State v. Poganski

257 N.W.2d 578, 1977 Minn. LEXIS 1450
CourtSupreme Court of Minnesota
DecidedSeptember 2, 1977
Docket46697
StatusPublished
Cited by23 cases

This text of 257 N.W.2d 578 (State v. Poganski) is published on Counsel Stack Legal Research, covering Supreme Court of Minnesota primary law. Counsel Stack provides free access to over 12 million legal documents including statutes, case law, regulations, and constitutions.

Bluebook
State v. Poganski, 257 N.W.2d 578, 1977 Minn. LEXIS 1450 (Mich. 1977).

Opinion

PETERSON, Justice.

Defendant, Charles C. Poganski, a chiropractor, was convicted of theft by swindle and of conspiracy to commit theft. The basis for the convictions was his submission of bills to the MFA Insurance Companies (MFA) for the treatment of two patients who had falsely reported to MFA that they had been involved in an automobile accident. Defendant claimed that he had actually treated the two patients and did not know that the accident and claimed injuries were fictional.

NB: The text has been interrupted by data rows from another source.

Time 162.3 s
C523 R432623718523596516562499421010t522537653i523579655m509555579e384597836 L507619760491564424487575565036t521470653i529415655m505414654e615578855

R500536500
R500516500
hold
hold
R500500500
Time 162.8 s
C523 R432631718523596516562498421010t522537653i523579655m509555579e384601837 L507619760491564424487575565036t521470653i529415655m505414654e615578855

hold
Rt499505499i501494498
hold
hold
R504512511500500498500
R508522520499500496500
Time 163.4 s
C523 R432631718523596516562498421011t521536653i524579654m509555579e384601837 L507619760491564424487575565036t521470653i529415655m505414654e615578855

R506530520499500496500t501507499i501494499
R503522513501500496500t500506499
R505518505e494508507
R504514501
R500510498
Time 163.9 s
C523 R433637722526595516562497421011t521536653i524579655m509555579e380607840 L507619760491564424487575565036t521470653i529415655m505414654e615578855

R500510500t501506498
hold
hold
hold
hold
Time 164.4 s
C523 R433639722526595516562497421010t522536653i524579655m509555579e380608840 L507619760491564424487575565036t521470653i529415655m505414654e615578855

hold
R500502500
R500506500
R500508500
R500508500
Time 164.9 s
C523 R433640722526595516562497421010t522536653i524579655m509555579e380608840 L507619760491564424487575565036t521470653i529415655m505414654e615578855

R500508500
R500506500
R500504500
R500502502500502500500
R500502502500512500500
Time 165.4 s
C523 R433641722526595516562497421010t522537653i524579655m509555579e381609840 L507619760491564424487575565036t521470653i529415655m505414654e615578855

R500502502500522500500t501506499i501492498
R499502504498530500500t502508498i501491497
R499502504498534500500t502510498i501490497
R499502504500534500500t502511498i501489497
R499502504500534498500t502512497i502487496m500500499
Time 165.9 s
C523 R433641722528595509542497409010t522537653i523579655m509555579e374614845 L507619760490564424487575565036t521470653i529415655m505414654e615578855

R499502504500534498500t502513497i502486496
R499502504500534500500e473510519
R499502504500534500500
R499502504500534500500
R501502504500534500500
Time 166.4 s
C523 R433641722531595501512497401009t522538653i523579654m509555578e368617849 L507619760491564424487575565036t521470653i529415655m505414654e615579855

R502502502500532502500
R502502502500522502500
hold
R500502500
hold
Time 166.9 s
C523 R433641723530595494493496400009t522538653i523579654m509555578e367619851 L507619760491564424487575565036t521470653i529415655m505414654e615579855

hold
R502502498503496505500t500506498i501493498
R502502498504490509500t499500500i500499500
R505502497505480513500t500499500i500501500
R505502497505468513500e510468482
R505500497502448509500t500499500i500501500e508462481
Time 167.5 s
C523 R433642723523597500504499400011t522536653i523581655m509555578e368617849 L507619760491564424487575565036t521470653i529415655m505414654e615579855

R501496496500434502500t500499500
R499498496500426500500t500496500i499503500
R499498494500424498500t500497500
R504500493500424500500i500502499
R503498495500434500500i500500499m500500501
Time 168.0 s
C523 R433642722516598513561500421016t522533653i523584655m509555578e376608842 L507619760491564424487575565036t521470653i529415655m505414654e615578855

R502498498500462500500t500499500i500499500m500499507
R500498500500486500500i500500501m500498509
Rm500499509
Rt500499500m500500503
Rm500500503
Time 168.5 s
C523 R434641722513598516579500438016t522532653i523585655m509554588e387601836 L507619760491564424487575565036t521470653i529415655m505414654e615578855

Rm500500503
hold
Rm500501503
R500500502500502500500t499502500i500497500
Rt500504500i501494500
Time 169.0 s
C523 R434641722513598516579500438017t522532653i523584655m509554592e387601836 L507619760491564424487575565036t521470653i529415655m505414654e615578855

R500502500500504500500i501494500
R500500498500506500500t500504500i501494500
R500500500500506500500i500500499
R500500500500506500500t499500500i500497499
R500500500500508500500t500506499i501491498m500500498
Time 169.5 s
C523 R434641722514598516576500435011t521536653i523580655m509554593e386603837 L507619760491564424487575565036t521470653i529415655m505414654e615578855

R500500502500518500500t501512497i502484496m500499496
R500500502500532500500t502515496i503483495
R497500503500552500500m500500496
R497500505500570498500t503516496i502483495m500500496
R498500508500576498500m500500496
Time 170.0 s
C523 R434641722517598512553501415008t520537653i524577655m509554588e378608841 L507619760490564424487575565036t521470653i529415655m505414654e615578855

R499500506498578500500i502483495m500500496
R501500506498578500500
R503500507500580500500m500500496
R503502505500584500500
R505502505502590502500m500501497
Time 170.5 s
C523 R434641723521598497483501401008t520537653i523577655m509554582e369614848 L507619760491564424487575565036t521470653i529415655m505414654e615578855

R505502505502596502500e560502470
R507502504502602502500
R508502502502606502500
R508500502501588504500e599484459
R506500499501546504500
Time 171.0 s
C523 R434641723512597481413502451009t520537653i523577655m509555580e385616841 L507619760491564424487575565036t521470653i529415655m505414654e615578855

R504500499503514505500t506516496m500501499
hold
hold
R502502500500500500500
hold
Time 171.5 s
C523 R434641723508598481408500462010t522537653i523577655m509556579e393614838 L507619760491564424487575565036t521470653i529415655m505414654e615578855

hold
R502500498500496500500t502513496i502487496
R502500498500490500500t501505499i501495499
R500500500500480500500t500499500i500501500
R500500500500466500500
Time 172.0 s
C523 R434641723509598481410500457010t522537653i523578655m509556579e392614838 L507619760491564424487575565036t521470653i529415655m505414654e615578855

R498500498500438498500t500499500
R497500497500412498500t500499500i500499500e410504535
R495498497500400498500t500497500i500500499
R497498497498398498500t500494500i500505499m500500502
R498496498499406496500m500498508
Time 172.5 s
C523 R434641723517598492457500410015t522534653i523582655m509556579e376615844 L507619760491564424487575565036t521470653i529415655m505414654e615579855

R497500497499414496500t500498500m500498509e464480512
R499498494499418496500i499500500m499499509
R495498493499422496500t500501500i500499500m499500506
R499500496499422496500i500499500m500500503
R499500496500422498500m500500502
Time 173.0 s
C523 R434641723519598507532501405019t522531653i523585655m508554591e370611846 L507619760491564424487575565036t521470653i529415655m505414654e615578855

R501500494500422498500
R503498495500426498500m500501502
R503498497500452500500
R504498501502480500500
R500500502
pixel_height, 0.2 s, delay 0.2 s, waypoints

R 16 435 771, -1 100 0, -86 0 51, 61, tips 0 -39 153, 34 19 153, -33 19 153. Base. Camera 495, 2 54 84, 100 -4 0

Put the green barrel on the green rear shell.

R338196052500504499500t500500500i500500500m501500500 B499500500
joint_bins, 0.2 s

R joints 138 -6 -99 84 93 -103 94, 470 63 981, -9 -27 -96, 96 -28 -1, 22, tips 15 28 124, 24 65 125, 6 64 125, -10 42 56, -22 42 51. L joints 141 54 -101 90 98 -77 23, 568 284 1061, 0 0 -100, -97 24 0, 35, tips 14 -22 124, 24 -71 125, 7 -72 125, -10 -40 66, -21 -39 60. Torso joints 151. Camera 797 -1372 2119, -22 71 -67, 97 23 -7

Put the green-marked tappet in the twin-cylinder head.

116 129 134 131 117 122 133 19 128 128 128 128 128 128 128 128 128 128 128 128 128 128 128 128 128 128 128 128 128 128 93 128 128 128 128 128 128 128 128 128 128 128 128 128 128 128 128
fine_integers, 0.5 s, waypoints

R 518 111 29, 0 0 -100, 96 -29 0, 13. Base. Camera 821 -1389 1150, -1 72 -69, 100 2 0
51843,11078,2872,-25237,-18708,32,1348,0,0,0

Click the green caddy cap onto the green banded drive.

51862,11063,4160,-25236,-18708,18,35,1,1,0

The issue on appeal is whether defendant was denied a fair trial, under the rule of Brady v. Maryland, 373 U.S. 83, 83 S.Ct. 1194, 10 L.Ed.2d 215 (1963), by the prosecutor’s failure to make available a tape recording of a conversation between defendant and a police officer posing as a prospective patient who had escaped injury in a recent automobile accident but desired to collect an insurance settlement by filing false medical reports. Defendant did not explicitly agree or refuse to participate in the scheme proposed by the undercover agent. He argues that the jury should have been permitted to consider this admittedly “equivocal” evidence as relevant to the crucial issue of intent, and that the prosecutor’s withholding of the tape recording entitles him to a new trial.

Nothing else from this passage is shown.